Clemens Hoch (SPD), Gesundheitsminister RLP: „Es wird einen Tag geben und wir sehnen uns ihn alle schnell herbei – die einen schneller, die anderen vielleicht etwas später – an dem wir mit dem Virus so leben, wie wir es von anderen Erkrankungen auch kennen. Aber genauso wenig, wie unsere Maßnahmen willkürlich sind, können wir auch nicht willkürlich irgendein Datum festlegen, sondern wir orientieren uns an den Fakten.“
Fakten, die es zum jetzigen Zeitpunkt schlichtweg nicht möglich machen, alle Maßnahmen auf einmal aufzuheben. Das sieht auch die FDP so.
Philipp Fernis (FDP), Abgeordneter Landtag RLP: „Großbritannien hat sich das Maß an Mehrfreiheit sehr teuer, nämlich mit einer Vielzahl an Toten erkauft, weil dort durch eine wesentlich höhere Durchseuchung der Bevölkerung eine wesentlich höhere natürliche Immunität als bei uns entstanden ist. Die Gesamtimmunität in Deutschland reicht zum jetzigen Zeitpunkt leider nicht aus, um den Schutz des Gesundheitssystems durch Überlastung zu gewährleisten.“
Die CDU spricht sich klar gegen einen „Freedom Day“ aus.

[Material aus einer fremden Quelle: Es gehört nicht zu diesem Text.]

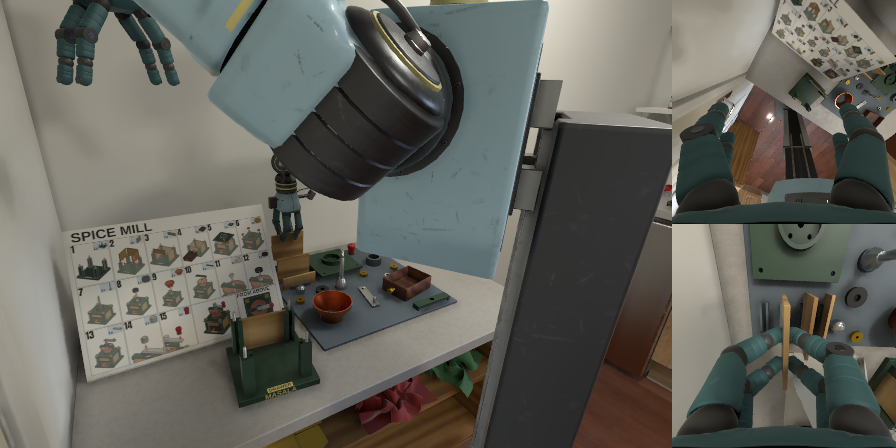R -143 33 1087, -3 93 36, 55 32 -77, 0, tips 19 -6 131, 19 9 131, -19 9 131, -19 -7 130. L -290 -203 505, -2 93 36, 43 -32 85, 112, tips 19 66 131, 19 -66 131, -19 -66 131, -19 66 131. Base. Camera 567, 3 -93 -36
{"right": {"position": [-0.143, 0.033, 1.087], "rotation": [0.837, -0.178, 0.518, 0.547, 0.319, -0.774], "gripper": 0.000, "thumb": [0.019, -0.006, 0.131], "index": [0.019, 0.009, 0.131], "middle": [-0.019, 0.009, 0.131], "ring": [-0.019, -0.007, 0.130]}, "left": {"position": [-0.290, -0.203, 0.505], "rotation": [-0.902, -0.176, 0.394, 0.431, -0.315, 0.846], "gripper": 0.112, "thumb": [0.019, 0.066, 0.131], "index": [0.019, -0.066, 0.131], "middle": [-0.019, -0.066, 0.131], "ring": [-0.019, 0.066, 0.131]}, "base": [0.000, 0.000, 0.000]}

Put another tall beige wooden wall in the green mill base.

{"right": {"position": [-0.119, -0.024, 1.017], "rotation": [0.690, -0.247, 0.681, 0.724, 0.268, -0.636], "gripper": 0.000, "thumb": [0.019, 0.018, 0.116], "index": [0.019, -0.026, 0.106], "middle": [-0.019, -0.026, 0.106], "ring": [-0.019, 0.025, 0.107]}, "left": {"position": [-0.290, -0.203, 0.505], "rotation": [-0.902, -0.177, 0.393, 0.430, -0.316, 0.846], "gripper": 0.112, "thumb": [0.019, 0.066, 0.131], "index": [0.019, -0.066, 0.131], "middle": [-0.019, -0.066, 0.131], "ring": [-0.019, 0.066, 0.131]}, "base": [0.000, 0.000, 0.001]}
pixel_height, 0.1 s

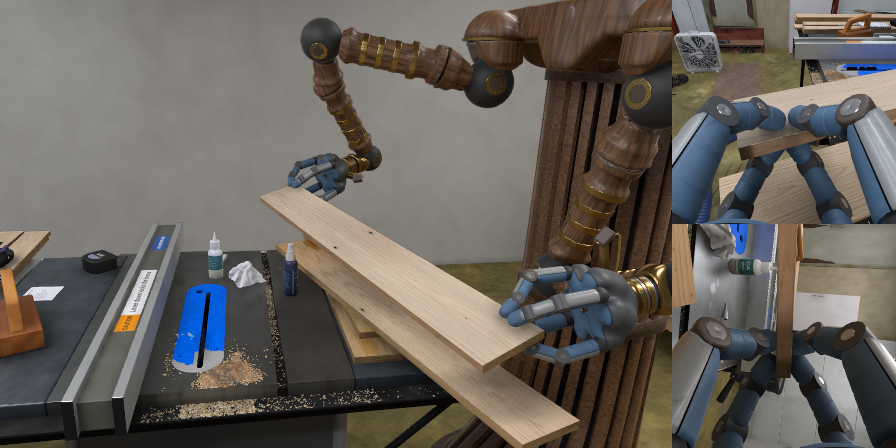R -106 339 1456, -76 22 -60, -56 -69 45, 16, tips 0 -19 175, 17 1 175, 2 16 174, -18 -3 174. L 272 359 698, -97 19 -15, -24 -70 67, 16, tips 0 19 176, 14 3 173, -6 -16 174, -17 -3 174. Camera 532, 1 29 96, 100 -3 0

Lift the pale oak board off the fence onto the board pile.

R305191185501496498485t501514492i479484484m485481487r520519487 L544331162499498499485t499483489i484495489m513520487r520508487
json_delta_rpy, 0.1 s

Christoph Gensch (CDU), Abgeordneter Landtag RLP: „Die Wahrnehmung aller individueller Freiheitsrechte führt nicht nur zu individuellen Konsequenzen. Sondern ein steiler Anstieg der Infektionszahlen bietet auch immer noch Gefahrenpotenziale hinsichtlich einer Überlastung des Gesundheitssystems. Und da denken sie nicht nur an die Ungeimpften, sondern da denken sie auch an die Kinder und an die Jugendlichen, die wir nicht komplett durchseuchen wollen in den nächsten Wochen.“
Einzig die AfD befürwortet die Idee eines zeitnahen „Freedom Days“. Von Anfang an seien die einschränkenden Maßnahmen überzogen, ein Kollaps des Gesundheitssystems aufgrund der Pandemie habe zu keinem Zeitpunkt gedroht, so der Abgeordnete Bollinger.

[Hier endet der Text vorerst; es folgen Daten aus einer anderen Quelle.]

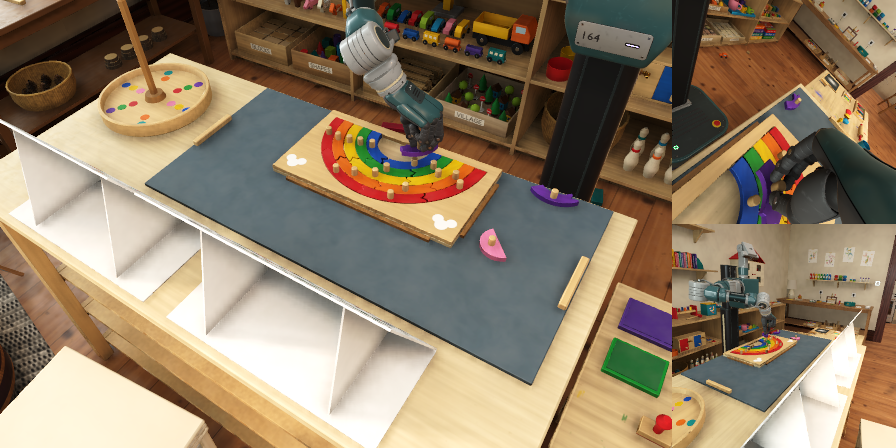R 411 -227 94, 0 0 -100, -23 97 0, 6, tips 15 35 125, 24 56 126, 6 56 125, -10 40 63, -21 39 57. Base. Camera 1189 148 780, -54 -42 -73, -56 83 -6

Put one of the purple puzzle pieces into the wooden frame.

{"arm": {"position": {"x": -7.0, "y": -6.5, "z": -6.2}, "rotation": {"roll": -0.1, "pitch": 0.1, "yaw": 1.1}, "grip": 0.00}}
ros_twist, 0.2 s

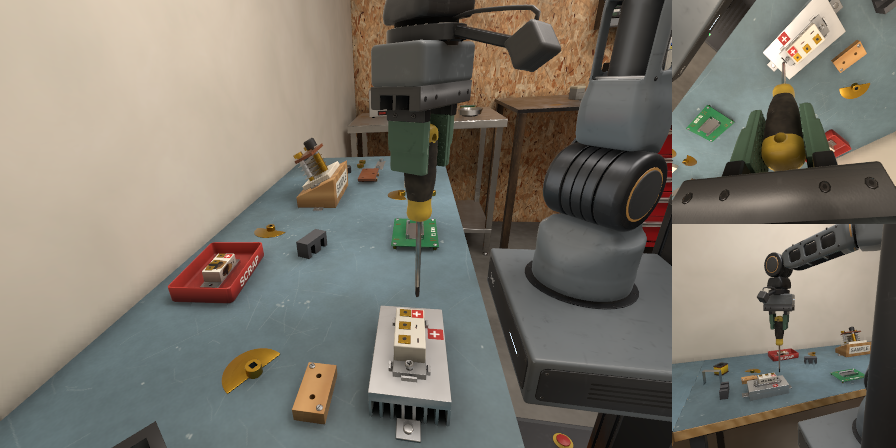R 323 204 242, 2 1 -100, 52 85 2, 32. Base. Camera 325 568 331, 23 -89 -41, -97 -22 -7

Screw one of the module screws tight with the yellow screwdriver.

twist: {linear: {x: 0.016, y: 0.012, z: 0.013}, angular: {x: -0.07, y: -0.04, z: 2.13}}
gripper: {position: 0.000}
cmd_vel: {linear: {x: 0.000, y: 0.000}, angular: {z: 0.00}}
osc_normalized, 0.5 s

Jan Bollinger (AfD), Abgeordneter Landtag RLP: „Angesichts dieser Fakten, der aktuell niedrigen Inzidenzen, einer vollständigen Impfquote von über 63 Prozent und der Tatsache, dass nunmehr jeder ein Impfangebot erhalten hat, ist es an der Zeit, endlich zur Normalität zurückzukehren und die bestehenden Einschränkungen für alle Menschen aufzuheben.“
Die große Mehrheit der Abgeordneten aber ist sich einig: Erst wenn die Impfquote weiter deutlich ansteige, könne über weitere Lockerungen nachgedacht werden. Sieht also so aus, als würde es in Rheinland-Pfalz in absehbarer Zeit keinen „Freedom Day“ geben.